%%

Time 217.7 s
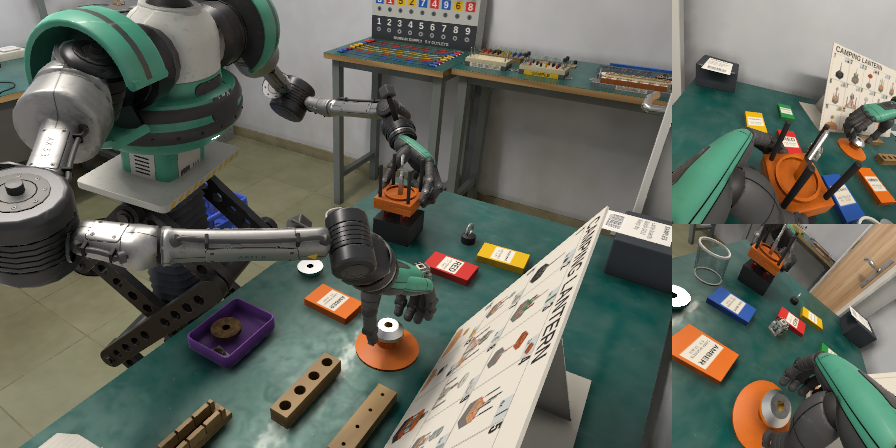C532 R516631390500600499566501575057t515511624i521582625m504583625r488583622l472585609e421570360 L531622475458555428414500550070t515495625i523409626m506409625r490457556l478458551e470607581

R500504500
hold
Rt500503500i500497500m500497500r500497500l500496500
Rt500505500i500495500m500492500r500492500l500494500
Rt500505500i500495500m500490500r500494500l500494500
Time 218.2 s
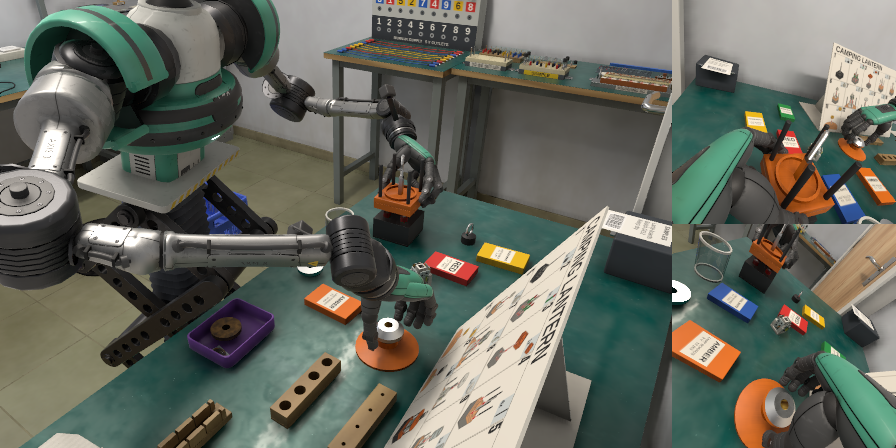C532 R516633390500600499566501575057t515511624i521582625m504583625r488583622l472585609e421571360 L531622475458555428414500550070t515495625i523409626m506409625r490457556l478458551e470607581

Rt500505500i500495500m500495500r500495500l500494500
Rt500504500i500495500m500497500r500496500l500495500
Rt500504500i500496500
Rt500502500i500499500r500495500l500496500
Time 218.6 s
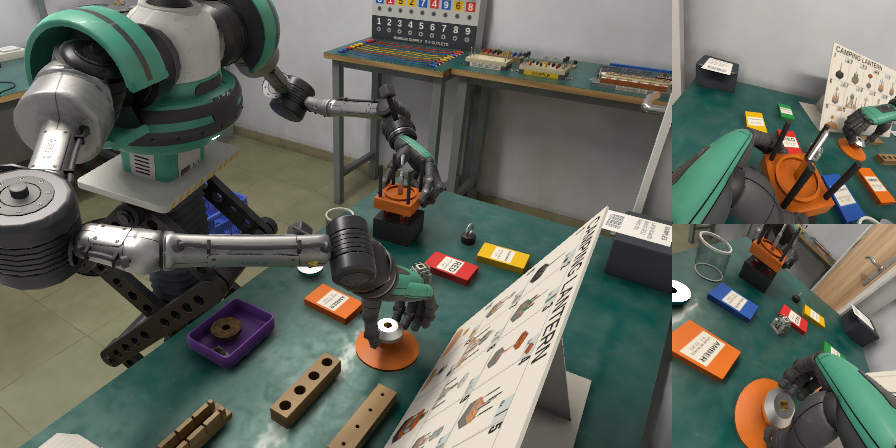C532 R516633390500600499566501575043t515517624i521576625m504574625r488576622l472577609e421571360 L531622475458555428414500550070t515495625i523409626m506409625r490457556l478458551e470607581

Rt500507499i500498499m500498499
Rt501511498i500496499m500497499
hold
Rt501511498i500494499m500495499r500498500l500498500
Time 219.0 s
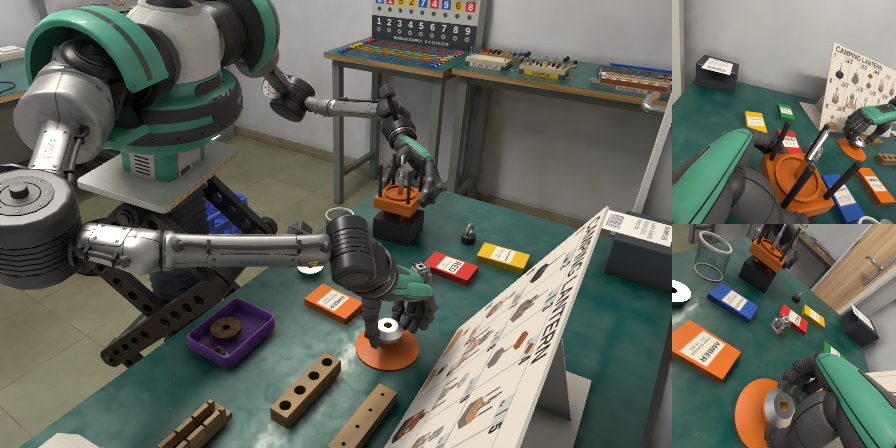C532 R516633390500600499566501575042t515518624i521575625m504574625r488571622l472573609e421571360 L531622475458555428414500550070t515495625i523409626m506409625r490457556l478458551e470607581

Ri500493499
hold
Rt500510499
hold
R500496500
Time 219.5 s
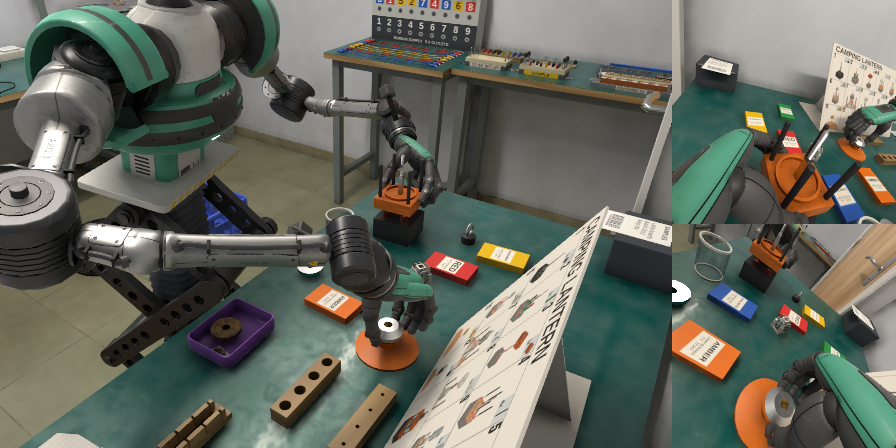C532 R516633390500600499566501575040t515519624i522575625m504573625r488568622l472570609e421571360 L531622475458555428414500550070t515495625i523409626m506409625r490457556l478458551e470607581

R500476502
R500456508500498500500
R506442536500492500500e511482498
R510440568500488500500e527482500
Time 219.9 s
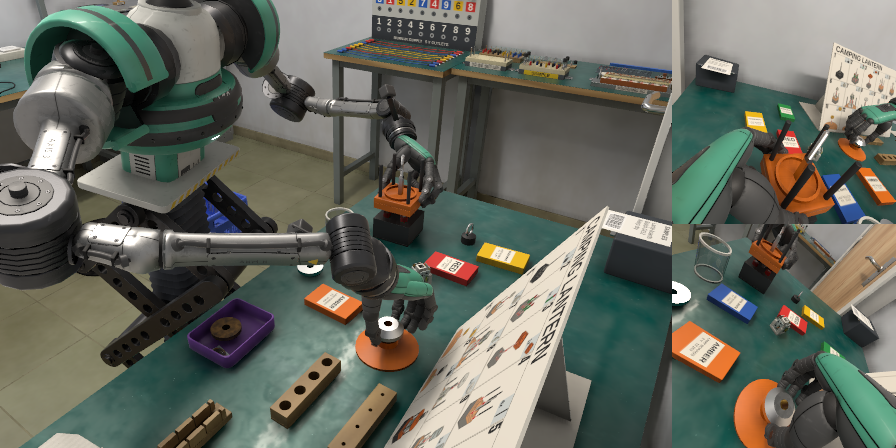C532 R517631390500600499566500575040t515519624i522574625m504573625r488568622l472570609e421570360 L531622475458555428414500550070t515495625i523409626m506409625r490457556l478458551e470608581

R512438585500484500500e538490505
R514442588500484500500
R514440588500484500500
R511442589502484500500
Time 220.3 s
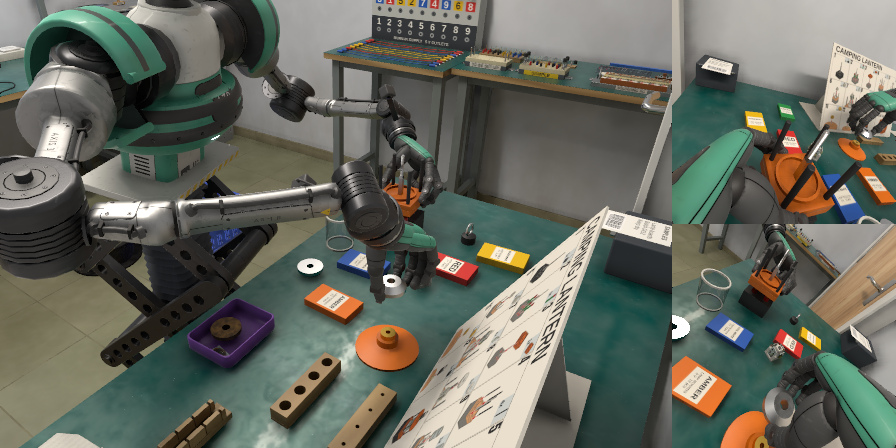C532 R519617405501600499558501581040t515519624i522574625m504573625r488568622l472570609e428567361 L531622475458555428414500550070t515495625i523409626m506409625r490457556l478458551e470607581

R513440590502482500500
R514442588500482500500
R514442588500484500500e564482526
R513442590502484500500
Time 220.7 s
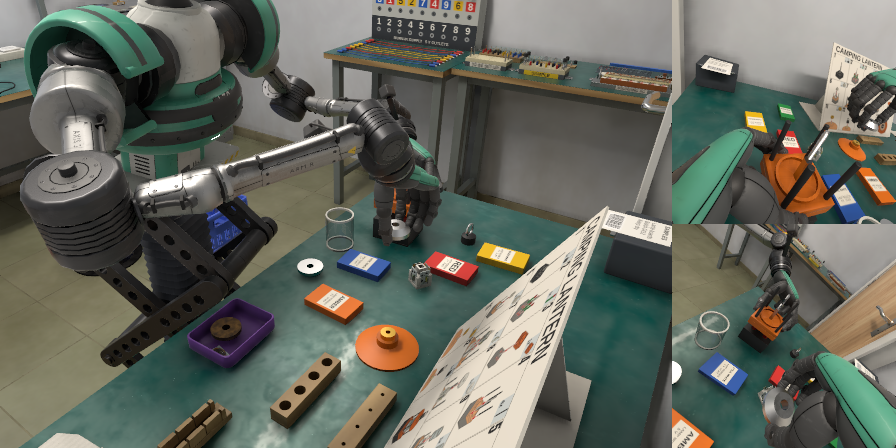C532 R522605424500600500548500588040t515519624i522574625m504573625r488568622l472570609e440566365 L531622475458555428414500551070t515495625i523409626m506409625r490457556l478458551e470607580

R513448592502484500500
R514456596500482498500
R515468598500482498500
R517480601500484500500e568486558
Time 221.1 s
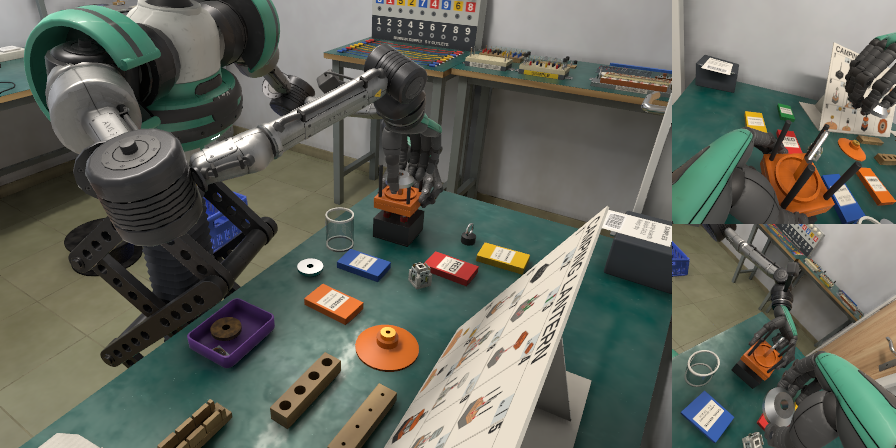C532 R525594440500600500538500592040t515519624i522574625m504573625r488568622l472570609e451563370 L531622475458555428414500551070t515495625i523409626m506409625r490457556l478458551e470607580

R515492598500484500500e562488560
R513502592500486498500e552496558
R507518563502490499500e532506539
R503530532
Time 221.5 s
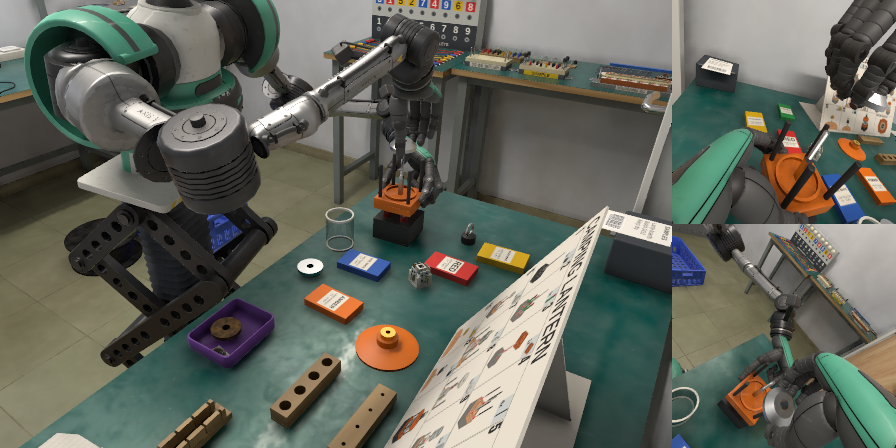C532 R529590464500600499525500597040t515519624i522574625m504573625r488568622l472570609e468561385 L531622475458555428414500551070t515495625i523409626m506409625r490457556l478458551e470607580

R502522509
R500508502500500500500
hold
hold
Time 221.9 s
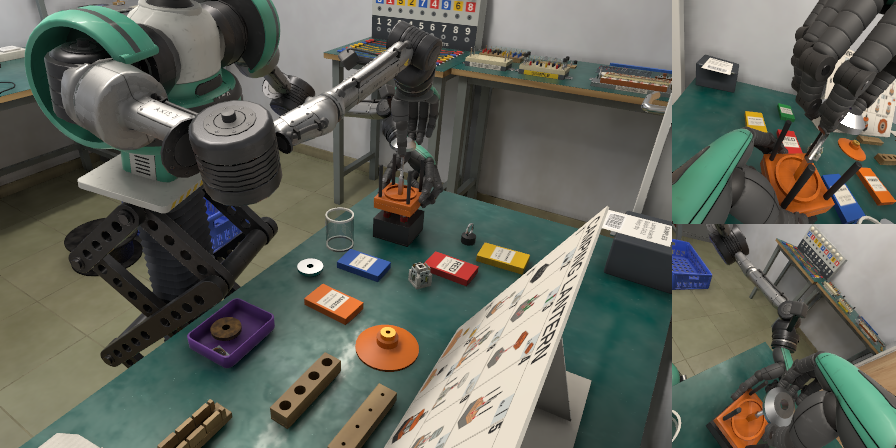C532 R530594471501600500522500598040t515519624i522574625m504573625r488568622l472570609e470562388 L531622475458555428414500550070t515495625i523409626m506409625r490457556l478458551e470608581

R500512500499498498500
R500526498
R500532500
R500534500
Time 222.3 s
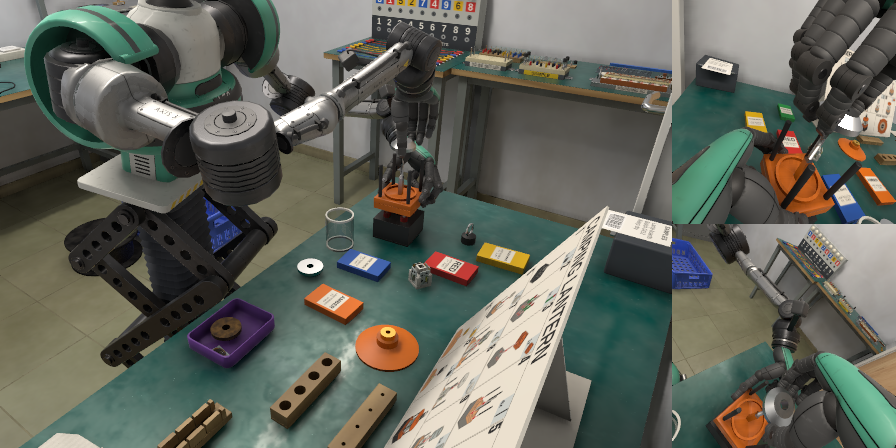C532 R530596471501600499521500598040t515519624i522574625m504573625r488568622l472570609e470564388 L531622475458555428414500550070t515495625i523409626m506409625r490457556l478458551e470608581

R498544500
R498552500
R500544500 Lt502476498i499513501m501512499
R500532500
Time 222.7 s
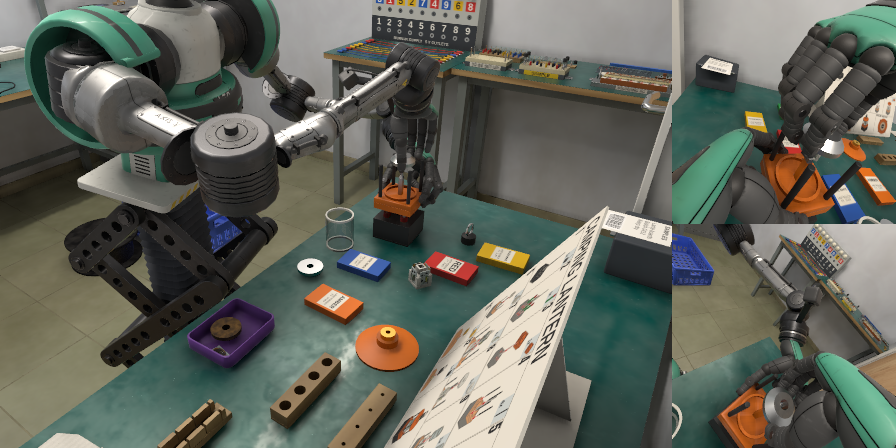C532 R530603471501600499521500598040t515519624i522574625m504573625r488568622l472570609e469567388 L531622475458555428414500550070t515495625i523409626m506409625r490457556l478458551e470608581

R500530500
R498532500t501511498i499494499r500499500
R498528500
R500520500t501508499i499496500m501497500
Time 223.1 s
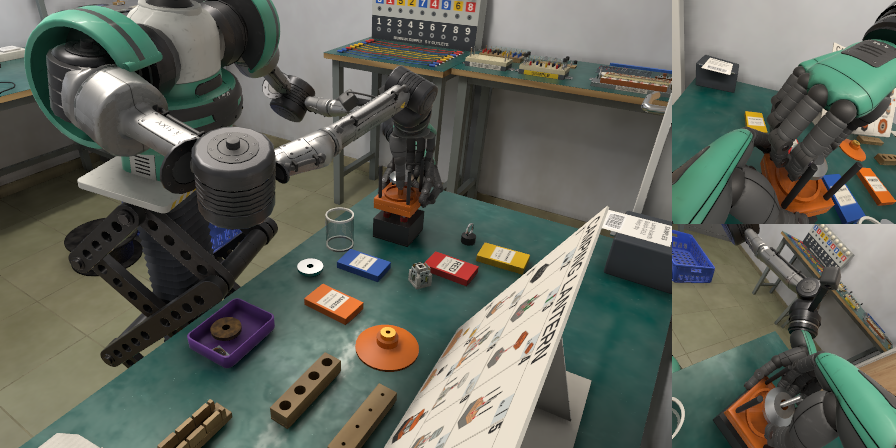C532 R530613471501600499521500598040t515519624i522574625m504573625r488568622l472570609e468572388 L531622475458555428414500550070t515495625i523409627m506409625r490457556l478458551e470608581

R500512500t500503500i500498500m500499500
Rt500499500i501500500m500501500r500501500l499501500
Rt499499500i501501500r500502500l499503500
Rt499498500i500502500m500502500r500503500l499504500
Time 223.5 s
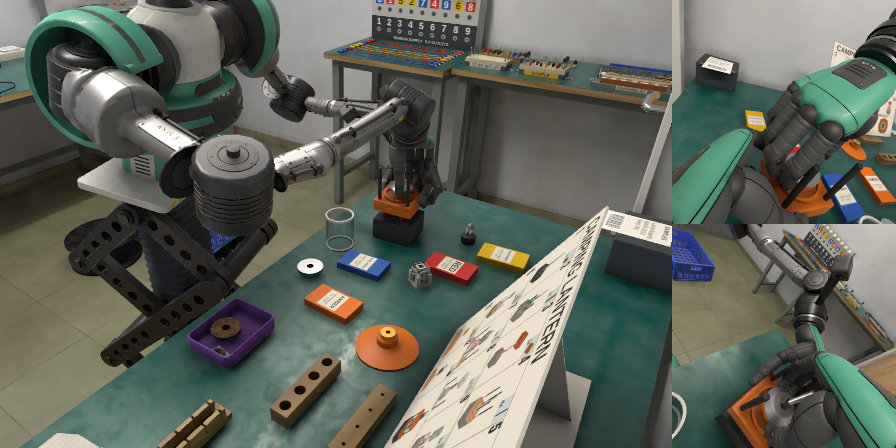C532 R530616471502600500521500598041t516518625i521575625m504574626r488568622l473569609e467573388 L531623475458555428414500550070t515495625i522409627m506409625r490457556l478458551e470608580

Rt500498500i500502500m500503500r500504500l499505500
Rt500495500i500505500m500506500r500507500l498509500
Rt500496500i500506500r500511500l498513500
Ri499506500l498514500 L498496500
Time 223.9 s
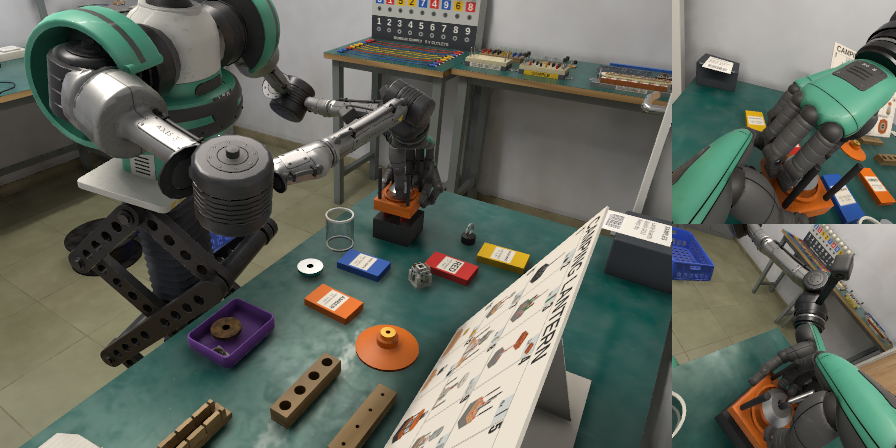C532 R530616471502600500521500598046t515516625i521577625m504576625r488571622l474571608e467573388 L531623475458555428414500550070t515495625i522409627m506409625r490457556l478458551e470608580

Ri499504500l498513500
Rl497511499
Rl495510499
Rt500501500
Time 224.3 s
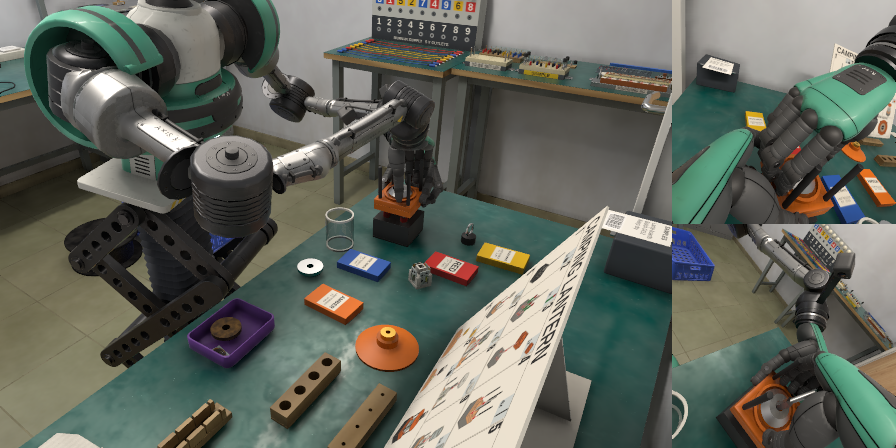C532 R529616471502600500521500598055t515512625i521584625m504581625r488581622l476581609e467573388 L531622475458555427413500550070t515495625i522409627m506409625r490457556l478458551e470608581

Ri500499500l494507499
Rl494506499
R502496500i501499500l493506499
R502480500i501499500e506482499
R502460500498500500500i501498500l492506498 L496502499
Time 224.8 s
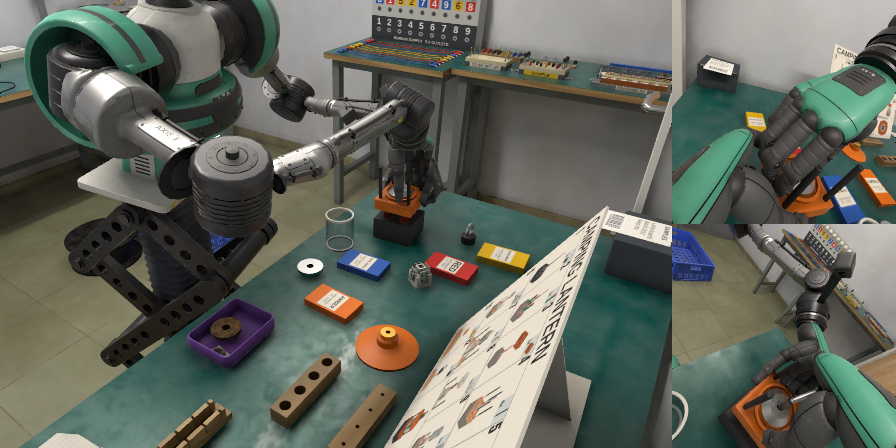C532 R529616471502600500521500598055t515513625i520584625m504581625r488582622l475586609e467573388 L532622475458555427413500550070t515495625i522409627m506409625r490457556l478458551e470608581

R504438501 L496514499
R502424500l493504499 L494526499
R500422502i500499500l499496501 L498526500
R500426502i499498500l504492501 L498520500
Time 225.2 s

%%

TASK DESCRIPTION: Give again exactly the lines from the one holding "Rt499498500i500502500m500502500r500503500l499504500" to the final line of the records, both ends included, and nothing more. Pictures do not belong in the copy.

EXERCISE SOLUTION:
Rt499498500i500502500m500502500r500503500l499504500
Time 223.5 s
C532 R530616471502600500521500598041t516518625i521575625m504574626r488568622l473569609e467573388 L531623475458555428414500550070t515495625i522409627m506409625r490457556l478458551e470608580

Rt500498500i500502500m500503500r500504500l499505500
Rt500495500i500505500m500506500r500507500l498509500
Rt500496500i500506500r500511500l498513500
Ri499506500l498514500 L498496500
Time 223.9 s
C532 R530616471502600500521500598046t515516625i521577625m504576625r488571622l474571608e467573388 L531623475458555428414500550070t515495625i522409627m506409625r490457556l478458551e470608580

Ri499504500l498513500
Rl497511499
Rl495510499
Rt500501500
Time 224.3 s
C532 R529616471502600500521500598055t515512625i521584625m504581625r488581622l476581609e467573388 L531622475458555427413500550070t515495625i522409627m506409625r490457556l478458551e470608581

Ri500499500l494507499
Rl494506499
R502496500i501499500l493506499
R502480500i501499500e506482499
R502460500498500500500i501498500l492506498 L496502499
Time 224.8 s
C532 R529616471502600500521500598055t515513625i520584625m504581625r488582622l475586609e467573388 L532622475458555427413500550070t515495625i522409627m506409625r490457556l478458551e470608581

R504438501 L496514499
R502424500l493504499 L494526499
R500422502i500499500l499496501 L498526500
R500426502i499498500l504492501 L498520500
Time 225.2 s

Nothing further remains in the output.